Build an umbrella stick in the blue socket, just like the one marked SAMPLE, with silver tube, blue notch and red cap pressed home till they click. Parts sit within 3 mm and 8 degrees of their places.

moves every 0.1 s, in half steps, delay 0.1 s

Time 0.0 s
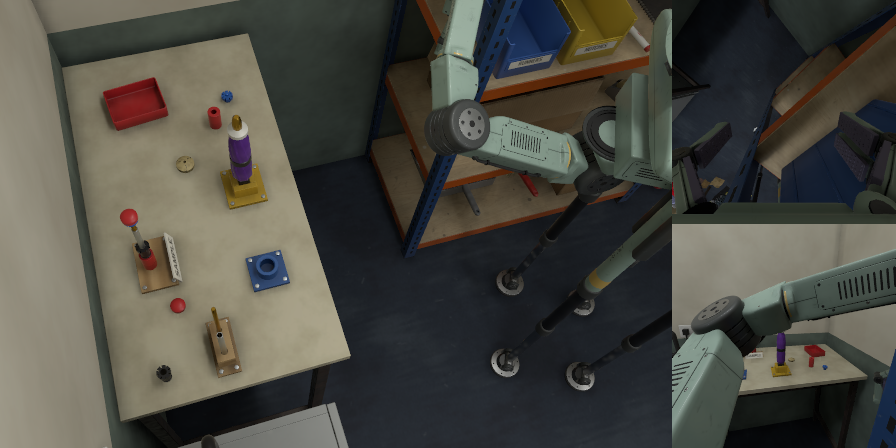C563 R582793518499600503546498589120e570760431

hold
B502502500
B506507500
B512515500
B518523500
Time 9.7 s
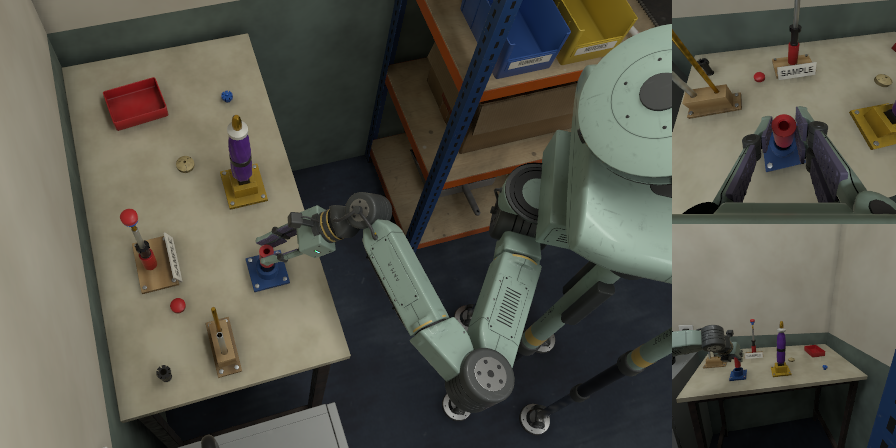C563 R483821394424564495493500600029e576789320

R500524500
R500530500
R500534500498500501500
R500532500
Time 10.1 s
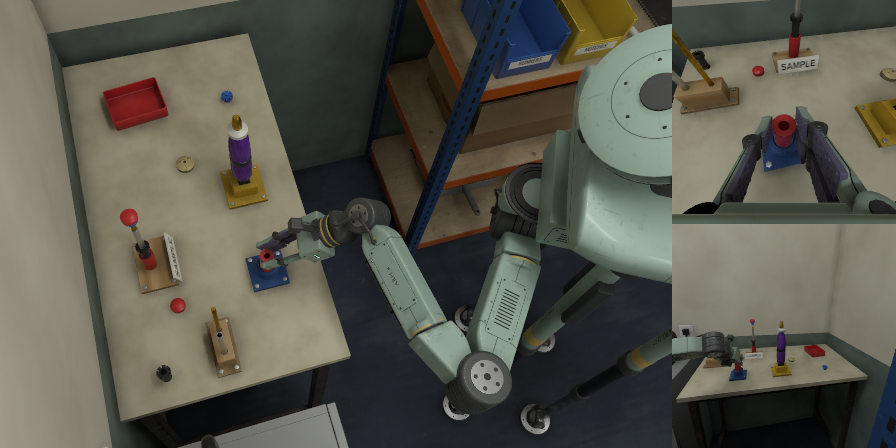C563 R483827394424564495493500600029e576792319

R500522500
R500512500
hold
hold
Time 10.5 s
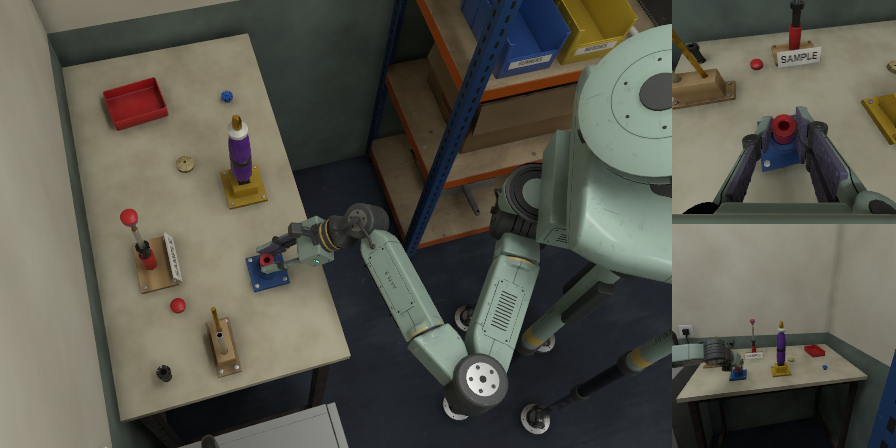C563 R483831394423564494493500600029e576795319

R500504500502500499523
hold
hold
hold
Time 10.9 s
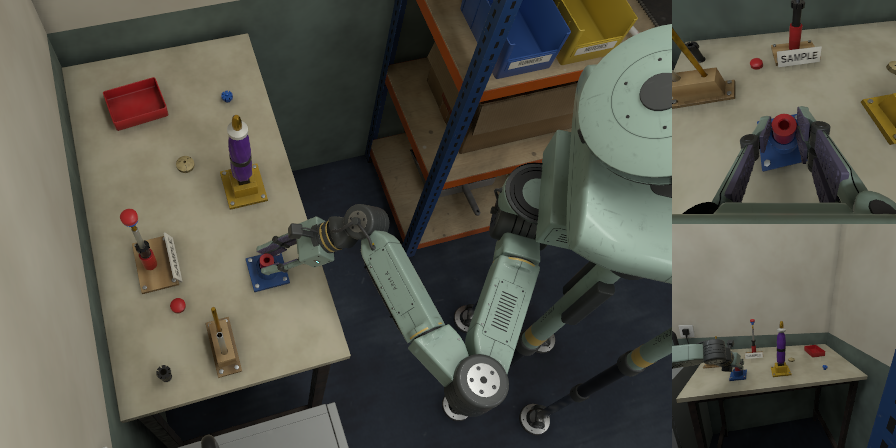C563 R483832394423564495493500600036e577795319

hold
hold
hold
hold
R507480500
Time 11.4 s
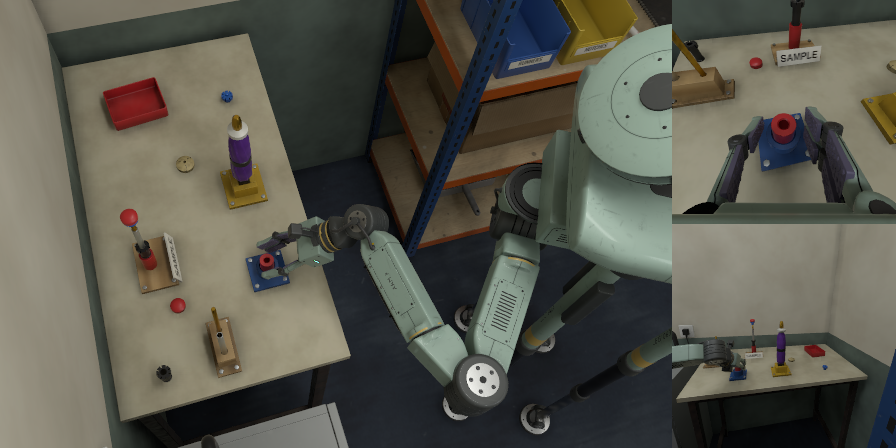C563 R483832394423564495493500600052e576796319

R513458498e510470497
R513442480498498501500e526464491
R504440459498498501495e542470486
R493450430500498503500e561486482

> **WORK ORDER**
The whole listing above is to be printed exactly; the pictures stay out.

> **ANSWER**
Build an umbrella stick in the blue socket, just like the one marked SAMPLE, with silver tube, blue notch and red cap pressed home till they click. Parts sit within 3 mm and 8 degrees of their places.

moves every 0.1 s, in half steps, delay 0.1 s

Time 0.0 s
C563 R582793518499600503546498589120e570760431

hold
B502502500
B506507500
B512515500
B518523500
Time 9.7 s
C563 R483821394424564495493500600029e576789320

R500524500
R500530500
R500534500498500501500
R500532500
Time 10.1 s
C563 R483827394424564495493500600029e576792319

R500522500
R500512500
hold
hold
Time 10.5 s
C563 R483831394423564494493500600029e576795319

R500504500502500499523
hold
hold
hold
Time 10.9 s
C563 R483832394423564495493500600036e577795319

hold
hold
hold
hold
R507480500
Time 11.4 s
C563 R483832394423564495493500600052e576796319

R513458498e510470497
R513442480498498501500e526464491
R504440459498498501495e542470486
R493450430500498503500e561486482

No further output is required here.